The data product of our simulated experiment is a set of 96 brightness temperature spectra. The spectra correspond to four Stokes parameters and six different rotation angles for four different antenna pointing directions. The data vector, ${\boldsymbol{y}}$, consists of the concatenation of all of the spectra. The noise level of the data, σ, is roughly constant across the different Stokes parameters and is related to the total power (Stokes I) brightness temperature, T_b, through the radiometer equation, $\sigma (\nu )={T}_{b}(\nu )/\sqrt{{\rm{\Delta }}\nu \ {\rm{\Delta }}t}$, with a frequency channel width ${\rm{\Delta }}\nu$ of 1 MHz and an integration time ${\rm{\Delta }}t$ of 1000 hr (split between the different antenna pointing directions and rotation angles about those directions). The data are split into N = 5 different components—one for the 21 cm signal and one for the beam-weighted foregrounds (which are correlated across boresight angles and frequency) of each pointing. The signal is the same across all four pointings, while the foregrounds for each pointing only affect the data from that pointing. The expansion matrices encode this fact.

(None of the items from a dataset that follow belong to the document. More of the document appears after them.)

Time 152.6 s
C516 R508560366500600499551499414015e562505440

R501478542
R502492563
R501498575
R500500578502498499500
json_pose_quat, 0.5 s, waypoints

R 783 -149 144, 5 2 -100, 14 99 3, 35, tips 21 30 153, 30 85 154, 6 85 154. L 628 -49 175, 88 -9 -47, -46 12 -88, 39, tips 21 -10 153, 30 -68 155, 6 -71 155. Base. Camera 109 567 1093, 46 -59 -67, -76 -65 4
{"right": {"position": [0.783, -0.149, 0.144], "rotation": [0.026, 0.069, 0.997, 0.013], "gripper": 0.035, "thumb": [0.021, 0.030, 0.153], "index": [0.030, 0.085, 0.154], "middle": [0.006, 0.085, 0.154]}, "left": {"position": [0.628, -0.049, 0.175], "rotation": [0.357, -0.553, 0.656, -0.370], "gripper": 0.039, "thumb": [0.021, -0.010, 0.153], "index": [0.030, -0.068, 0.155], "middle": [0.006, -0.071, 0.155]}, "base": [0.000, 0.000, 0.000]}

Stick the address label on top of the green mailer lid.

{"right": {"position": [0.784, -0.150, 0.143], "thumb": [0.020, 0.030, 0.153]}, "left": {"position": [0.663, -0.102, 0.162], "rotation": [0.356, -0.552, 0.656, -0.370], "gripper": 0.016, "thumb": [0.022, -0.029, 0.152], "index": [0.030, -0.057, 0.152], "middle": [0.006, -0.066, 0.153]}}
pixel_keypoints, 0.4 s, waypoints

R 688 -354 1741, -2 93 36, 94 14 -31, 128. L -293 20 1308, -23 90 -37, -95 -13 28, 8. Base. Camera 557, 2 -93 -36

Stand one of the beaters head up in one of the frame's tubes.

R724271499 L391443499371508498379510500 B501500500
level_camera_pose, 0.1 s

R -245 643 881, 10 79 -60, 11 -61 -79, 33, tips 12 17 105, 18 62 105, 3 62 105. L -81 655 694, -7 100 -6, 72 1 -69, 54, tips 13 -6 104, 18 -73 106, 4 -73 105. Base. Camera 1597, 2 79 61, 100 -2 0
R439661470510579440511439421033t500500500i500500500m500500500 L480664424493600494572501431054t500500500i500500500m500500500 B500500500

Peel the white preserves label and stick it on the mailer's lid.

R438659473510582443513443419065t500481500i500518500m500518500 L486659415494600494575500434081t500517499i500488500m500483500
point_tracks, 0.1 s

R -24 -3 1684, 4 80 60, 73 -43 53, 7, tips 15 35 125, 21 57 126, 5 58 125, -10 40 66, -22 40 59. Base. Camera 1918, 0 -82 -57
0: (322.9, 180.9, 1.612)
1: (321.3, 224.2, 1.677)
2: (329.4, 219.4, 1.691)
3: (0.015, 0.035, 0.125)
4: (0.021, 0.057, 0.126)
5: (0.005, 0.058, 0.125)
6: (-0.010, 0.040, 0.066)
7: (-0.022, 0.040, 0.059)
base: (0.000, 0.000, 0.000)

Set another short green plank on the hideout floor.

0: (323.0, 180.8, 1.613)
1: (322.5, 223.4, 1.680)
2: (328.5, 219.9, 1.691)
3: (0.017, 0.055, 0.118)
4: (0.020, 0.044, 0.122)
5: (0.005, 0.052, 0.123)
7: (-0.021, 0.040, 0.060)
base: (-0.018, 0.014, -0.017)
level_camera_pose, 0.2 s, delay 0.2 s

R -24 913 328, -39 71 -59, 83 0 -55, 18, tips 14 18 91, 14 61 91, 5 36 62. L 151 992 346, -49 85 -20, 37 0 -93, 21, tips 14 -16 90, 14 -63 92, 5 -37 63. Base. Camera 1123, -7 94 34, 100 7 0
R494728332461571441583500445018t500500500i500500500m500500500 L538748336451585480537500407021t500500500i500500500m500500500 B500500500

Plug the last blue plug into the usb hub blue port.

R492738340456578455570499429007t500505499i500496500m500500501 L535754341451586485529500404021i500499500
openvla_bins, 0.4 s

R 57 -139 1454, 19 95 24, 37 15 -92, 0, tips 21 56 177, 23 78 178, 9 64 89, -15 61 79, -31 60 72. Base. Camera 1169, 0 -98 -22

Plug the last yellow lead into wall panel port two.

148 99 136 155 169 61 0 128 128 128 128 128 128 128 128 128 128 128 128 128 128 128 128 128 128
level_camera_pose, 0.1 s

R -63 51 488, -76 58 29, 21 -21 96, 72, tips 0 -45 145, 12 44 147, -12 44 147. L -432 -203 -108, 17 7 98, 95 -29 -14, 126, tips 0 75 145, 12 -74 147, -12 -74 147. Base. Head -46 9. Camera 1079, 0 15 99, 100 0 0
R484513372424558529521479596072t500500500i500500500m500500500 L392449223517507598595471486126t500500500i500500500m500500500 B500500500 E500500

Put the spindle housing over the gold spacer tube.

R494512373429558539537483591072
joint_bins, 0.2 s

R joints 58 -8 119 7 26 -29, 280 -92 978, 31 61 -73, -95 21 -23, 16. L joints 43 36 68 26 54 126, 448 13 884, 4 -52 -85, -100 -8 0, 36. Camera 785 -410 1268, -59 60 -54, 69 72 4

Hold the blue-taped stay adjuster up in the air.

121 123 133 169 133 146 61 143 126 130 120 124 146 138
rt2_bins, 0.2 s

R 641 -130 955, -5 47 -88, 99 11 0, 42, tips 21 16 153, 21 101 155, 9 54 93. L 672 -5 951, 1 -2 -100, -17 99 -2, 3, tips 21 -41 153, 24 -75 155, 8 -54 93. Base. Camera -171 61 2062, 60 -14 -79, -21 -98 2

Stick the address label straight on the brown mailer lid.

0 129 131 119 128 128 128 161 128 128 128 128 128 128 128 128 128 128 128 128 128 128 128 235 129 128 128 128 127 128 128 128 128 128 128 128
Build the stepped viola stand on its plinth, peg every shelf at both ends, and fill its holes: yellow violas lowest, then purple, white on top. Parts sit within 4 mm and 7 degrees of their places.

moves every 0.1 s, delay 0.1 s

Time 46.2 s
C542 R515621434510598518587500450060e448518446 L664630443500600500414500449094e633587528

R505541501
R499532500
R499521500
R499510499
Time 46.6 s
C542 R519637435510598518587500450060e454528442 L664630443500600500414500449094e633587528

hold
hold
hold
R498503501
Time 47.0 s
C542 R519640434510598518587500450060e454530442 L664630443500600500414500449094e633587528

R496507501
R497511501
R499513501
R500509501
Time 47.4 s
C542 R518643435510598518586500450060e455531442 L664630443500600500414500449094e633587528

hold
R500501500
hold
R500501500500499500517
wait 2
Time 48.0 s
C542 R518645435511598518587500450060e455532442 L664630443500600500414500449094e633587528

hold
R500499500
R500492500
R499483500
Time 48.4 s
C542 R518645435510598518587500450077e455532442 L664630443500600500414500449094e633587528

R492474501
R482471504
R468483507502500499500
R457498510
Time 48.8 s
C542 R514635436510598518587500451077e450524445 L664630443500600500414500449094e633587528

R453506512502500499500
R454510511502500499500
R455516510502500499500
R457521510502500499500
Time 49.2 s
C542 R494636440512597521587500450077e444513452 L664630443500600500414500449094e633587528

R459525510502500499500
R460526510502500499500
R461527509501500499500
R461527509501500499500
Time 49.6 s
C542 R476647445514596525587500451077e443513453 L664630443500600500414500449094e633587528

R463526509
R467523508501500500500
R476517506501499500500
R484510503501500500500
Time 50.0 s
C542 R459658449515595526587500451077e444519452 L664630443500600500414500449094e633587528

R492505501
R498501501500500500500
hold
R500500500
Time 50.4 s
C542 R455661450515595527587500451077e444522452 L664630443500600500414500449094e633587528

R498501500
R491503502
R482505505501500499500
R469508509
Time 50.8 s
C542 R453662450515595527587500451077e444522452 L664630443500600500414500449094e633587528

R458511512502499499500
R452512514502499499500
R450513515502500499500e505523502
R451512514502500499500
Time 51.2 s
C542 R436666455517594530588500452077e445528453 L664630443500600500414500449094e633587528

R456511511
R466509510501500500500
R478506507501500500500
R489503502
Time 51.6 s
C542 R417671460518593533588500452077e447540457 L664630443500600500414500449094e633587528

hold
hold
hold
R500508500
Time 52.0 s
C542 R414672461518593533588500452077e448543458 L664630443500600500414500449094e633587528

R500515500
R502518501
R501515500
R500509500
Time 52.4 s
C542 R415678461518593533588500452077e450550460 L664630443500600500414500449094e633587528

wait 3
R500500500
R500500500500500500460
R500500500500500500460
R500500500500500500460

To create the beam-weighted foreground data for each of the four antenna pointing directions, we use the simulation framework of Nhan et al. (2017), henceforth referred to as N17. Each Stokes parameter, ζ, observed by the instrument is given by an expression of the form $\int {B}_{I\to \zeta }\ {T}_{\mathrm{gal}}\ d{\rm{\Omega }}$, where ${T}_{\mathrm{gal}}$ is the galaxy brightness temperature and $d{\rm{\Omega }}$ is the differential solid angle. As in N17, the four relevant beams at frequency ν, polar angle θ, and azimuthal angle ϕ are of the form

$$\begin{eqnarray}&&\left(\begin{array}{c}{B}_{I\to I}(\nu ,\theta ,\phi )\\ {B}_{I\to Q}(\nu ,\theta ,\phi )\\ {B}_{I\to U}(\nu ,\theta ,\phi )\\ {B}_{I\to V}(\nu ,\theta ,\phi )\end{array}\right)\propto b(\nu ,\theta )\ \left(\begin{array}{c}1+{\cos }^{2}\theta \\ -{\sin }^{2}\theta \ \cos 2\phi \\ -{\sin }^{2}\theta \ \sin 2\phi \\ 0\end{array}\right),\end{eqnarray} \tag{ 9 }$$

where $b(\nu ,\theta )\propto \exp [-{\theta }^{2}/2{\alpha }^{2}(\nu )]$ and $\alpha (\nu )$ is the angular extent of the beam as a function of frequency. The beam's polarization response converts intensity anisotropy into apparent polarization, while the monopole (cosmological signal) averages to zero in the instrumental Stokes Q and U channels. Measurement in the polarization channels therefore provides discrimination of foreground modes from the signal. Furthermore, rotation about the boresight is used to modulate the polarized components. N17 used this method assuming a spectrally invariant beam, and a sky following a single power law in frequency. Here, with the aid of training sets, we extend the method to allow for spectrally varying beams and an arbitrary sky model. The Galaxy map used in this paper is a spatially dependent power-law interpolation between the maps provided by Haslam et al. (1982) and Guzmán et al. (2011). The beam-weighted foreground training sets are created using 125 Gaussian beams described by Equation (9) with varying quadratic models of $\alpha (\nu )$. Figure 1 shows the training set for one of the four antenna pointing directions and some of the corresponding basis functions. Although V = 0 in this work because ${B}_{I\to V}=0$, in real 21 cm global signal experiments with polarimetry, since we expect no circularly polarized light to be incident on the antenna, V can contain useful information about instrument variations.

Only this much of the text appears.